What marks fear as attunement is that it discloses things in their ability to threaten.
So that’s attunement. Attunement is known ontically as mood; it isn’t the relation of a psychological subject to its world but rather an ontological disclosure. It is what discloses the world and Da-sein to itself; as such it is a part of the disclosure of being. It is one of the three equiprimordial elements of being-in.
The second element of being in is understanding. Like I’ve already said, Da-sein exists understandingly. Understanding is what discloses our possibilities as possibilities. This is not a cognitive process of making choices; it isn’t choosing between being a lawyer or doctor when you grow up. It discloses those possibilities in the first place. It’s also not an empty set of logical possibilities; we are always already in a possibility. We are always, in fact, projecting into possibilities. Da-sein always understands itself in terms of projects that it projects into. Because Da-sein projects forward, it is always ahead of itself. Ontologically speaking, Da-sein is always not yet. Primordially, Da-sein exists from the future. There is always something outstanding. Da-sein is the possibility of being free for... death! Death is Da-sein’s ownmost, not to be bypassed possibility, and it is unrelated to anything in the referential totality. It is what is always outstanding for Da-sein. A fuller explanation of this will remain outstanding for the time being.

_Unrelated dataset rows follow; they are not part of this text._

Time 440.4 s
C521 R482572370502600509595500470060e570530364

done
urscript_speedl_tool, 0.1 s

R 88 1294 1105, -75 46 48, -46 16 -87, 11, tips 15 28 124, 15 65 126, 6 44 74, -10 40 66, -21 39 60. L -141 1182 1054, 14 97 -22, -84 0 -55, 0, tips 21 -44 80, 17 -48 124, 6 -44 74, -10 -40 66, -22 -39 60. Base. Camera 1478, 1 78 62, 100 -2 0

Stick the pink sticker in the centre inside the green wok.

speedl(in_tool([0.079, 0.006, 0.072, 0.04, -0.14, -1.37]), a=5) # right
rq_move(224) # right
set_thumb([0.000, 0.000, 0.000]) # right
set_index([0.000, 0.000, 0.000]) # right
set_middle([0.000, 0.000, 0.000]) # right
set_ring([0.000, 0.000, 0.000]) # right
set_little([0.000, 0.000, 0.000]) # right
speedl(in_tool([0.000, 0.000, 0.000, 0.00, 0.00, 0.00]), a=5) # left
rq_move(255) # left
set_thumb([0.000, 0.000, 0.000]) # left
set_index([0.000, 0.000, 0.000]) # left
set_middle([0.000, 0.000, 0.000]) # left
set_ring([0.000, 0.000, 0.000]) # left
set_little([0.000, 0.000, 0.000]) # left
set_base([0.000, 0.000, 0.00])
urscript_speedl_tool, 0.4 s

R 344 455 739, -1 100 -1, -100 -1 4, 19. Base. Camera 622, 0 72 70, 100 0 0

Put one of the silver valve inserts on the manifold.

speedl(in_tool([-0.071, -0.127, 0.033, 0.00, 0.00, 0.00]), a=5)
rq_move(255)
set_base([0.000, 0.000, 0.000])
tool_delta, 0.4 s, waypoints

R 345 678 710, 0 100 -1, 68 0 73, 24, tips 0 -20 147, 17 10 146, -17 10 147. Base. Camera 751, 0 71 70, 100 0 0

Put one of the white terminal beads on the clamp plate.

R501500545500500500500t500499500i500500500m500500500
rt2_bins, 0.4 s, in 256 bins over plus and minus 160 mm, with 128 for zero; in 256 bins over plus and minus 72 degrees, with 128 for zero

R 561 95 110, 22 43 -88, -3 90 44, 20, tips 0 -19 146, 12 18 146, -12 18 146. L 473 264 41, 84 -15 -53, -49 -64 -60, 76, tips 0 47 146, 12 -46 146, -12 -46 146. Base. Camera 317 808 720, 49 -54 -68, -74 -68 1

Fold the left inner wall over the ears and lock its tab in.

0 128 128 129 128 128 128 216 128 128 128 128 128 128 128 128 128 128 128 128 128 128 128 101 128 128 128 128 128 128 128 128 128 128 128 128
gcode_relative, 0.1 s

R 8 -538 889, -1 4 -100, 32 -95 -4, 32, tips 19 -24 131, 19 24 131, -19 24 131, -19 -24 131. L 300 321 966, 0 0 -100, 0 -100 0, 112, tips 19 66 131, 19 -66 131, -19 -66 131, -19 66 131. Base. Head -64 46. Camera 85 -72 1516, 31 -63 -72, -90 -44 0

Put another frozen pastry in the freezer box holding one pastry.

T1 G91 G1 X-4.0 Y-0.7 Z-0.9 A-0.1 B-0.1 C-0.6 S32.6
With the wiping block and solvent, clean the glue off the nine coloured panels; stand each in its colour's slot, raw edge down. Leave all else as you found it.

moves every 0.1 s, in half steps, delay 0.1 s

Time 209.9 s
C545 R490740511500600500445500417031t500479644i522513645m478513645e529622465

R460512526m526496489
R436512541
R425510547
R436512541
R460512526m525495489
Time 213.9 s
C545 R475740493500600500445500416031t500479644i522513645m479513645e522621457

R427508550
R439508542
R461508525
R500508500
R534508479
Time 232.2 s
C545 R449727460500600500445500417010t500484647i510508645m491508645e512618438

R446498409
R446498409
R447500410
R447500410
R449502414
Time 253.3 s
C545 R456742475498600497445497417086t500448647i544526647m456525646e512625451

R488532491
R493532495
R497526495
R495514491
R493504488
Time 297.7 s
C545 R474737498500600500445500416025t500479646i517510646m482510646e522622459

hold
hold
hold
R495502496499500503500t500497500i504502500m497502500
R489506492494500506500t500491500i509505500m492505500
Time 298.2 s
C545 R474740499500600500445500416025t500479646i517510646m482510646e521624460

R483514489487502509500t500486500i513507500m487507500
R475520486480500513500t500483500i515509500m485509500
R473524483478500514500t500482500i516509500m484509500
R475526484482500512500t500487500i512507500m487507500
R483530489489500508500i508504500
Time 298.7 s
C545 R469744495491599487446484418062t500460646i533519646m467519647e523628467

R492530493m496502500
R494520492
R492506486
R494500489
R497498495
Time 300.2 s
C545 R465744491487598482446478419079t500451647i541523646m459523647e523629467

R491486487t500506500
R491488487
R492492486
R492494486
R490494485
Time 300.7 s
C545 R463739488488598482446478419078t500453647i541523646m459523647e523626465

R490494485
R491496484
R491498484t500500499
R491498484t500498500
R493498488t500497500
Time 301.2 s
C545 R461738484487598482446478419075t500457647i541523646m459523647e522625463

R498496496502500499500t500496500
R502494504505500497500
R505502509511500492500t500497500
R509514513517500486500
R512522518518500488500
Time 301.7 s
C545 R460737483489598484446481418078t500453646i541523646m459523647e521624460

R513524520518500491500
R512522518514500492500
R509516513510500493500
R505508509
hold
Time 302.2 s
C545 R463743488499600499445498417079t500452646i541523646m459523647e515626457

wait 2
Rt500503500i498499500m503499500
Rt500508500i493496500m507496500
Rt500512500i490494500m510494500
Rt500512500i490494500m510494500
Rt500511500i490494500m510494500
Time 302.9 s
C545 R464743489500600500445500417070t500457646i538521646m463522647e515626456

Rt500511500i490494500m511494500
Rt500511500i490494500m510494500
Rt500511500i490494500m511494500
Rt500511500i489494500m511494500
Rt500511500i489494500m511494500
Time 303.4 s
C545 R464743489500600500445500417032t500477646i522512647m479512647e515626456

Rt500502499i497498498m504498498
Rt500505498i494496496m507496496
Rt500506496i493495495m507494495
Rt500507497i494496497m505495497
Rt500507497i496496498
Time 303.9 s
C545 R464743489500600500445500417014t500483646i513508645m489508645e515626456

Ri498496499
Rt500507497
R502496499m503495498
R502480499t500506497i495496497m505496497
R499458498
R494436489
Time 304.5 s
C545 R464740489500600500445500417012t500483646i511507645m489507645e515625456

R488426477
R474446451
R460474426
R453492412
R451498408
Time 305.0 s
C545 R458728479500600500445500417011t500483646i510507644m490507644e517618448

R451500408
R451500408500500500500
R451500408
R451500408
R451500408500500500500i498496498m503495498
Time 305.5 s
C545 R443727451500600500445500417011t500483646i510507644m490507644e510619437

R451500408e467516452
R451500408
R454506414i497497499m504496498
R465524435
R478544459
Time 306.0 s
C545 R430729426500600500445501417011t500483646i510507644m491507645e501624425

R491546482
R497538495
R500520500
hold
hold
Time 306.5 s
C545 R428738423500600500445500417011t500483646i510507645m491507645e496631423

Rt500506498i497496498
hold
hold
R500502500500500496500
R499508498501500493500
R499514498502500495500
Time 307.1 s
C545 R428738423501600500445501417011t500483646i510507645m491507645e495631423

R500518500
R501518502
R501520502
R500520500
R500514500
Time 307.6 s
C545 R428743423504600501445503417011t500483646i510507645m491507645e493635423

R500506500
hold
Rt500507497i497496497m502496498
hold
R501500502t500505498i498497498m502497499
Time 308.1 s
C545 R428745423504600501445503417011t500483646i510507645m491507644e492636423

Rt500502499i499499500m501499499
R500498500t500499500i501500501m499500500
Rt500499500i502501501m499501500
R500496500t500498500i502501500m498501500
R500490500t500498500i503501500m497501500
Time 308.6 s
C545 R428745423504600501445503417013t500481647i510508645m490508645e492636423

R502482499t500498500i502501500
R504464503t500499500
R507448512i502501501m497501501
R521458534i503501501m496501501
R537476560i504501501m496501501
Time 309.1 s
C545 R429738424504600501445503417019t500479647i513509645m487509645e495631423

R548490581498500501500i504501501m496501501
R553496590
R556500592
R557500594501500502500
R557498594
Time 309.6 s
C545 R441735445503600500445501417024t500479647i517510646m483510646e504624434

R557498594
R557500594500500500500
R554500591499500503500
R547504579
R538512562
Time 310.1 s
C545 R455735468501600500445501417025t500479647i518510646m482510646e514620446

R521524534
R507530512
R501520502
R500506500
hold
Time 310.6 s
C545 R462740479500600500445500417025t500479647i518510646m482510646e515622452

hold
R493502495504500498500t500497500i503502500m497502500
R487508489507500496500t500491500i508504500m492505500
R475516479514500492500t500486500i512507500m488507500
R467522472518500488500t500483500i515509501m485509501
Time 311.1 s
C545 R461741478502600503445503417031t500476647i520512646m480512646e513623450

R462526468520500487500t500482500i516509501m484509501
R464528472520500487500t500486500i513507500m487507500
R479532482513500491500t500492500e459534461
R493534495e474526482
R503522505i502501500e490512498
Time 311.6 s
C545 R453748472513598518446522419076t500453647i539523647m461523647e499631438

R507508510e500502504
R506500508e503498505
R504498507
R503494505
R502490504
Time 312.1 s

Now, understanding always has its own possibilities. Understanding has the possibility of understanding itself - this is interpretation. Interpretation is understanding’s self-understanding.
Interpretation is also the actualization of possibilities that understanding discloses. Da-sein projects onto possibilities, then interprets itself as these possibilities. We take up the project of being students, then interpret ourselves as students with all the attendant frills that go with that; books, alcohol, etc.
What is interpreted, what has been explicitly understood, always has the structure of something as something. A table is explicity understood as a table.
Interpretation has a threefold structure: fore-having, fore-seeing and fore-conception. These, again, are all bound up with each other. The fore-having is the referential totality; it is the interpretation operating within that totality of reference which itself has already been understood.
When something is understood but still veiled, still unclear, still implicit, it becomes explicit through an act of appropriation - the fore-seeing. The fore-having reveals what is to be understood, the fore-seeing works specifically upon what is to be understood. This interpretation is already decided upon by a definite conceptuality - this is the fore-conception.
The interpretation of something as something is grounded in fore-having, fore-seeing and fore-conception. This is a circle, but it is not a vicious circle to be avoided; the trick is to enter the circle in the right way; this is why Heidegger had that whole discussion of the structure of the question at the beginning of the book.